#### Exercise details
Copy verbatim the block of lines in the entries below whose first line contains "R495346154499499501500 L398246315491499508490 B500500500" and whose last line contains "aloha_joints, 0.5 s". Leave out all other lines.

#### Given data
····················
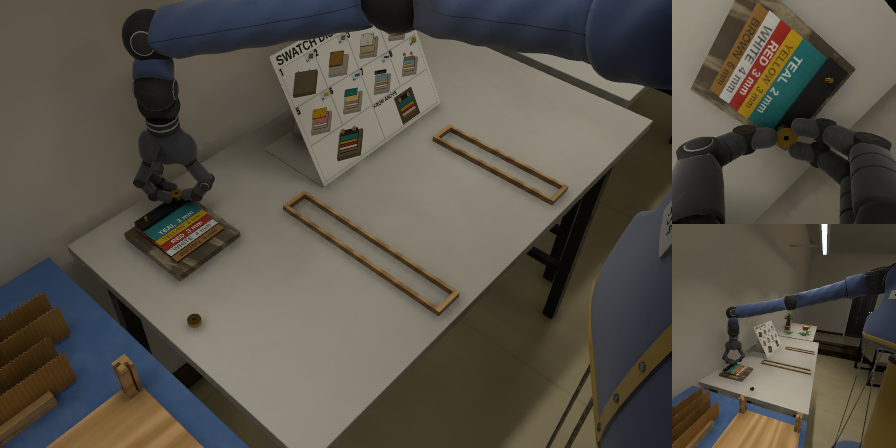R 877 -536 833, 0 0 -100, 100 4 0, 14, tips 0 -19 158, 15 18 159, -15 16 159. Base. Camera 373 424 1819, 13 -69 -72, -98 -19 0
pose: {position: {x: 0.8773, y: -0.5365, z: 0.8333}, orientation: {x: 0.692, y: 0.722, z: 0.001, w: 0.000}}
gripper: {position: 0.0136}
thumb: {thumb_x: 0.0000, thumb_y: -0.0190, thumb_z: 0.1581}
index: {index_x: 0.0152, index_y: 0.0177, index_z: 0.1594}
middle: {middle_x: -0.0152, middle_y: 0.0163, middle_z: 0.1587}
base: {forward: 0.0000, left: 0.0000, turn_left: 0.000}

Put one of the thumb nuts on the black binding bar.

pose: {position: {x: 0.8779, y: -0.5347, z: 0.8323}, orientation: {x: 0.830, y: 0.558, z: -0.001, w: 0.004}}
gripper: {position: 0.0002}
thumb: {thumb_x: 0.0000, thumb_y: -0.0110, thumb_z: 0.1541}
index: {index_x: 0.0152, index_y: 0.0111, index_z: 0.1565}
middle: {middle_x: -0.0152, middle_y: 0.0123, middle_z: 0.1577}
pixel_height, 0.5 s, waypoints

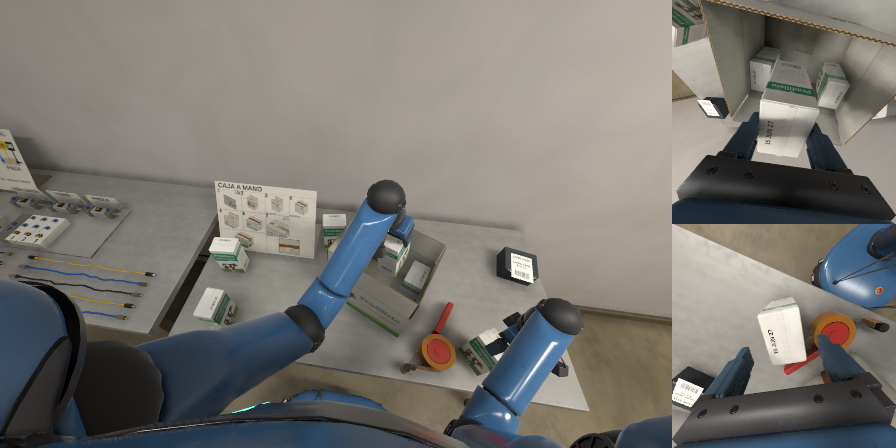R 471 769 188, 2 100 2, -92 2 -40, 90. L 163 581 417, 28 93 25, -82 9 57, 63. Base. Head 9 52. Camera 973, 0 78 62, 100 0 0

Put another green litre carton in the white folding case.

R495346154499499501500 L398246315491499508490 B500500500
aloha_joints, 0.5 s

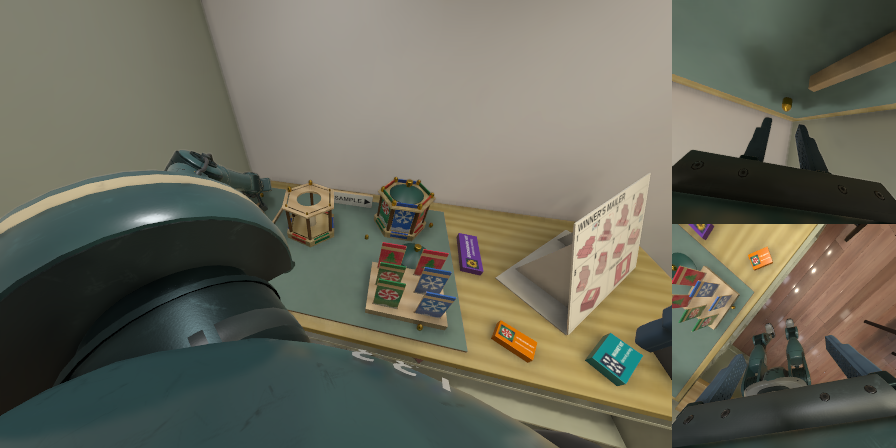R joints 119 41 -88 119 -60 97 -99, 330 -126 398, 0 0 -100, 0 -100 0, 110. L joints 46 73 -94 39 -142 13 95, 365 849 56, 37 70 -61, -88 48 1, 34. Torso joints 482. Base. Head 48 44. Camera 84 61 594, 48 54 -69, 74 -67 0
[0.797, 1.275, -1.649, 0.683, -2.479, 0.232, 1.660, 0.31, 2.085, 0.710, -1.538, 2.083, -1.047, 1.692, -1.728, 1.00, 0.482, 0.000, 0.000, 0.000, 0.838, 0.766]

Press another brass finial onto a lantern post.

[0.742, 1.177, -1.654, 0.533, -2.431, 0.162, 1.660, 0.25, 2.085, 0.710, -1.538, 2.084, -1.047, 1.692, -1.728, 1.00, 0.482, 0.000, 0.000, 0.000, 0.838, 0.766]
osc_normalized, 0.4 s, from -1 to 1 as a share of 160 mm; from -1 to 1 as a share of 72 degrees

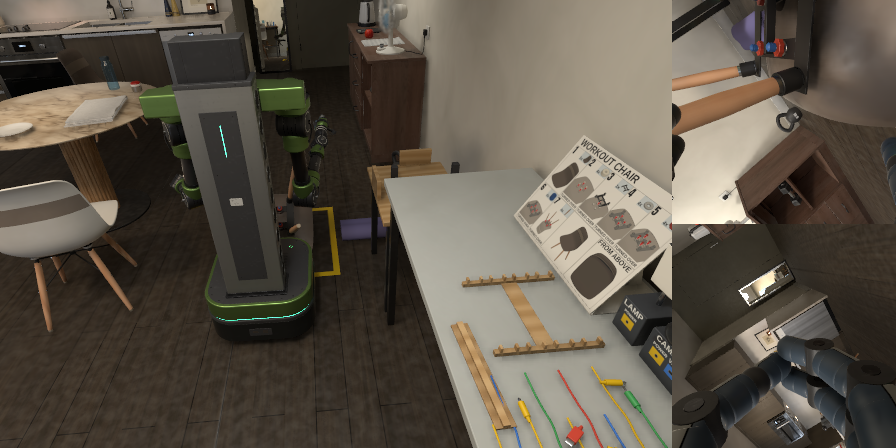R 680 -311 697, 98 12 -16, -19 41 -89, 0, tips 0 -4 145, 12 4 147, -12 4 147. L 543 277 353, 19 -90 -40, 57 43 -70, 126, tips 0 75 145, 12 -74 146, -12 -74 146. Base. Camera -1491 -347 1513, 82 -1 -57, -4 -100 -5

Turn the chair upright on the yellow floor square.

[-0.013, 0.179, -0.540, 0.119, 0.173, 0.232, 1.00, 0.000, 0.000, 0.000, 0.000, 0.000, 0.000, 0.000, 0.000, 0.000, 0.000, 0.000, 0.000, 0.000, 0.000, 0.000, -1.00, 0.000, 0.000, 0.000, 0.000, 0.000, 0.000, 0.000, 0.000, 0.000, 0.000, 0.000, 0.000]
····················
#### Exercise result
R495346154499499501500 L398246315491499508490 B500500500
aloha_joints, 0.5 s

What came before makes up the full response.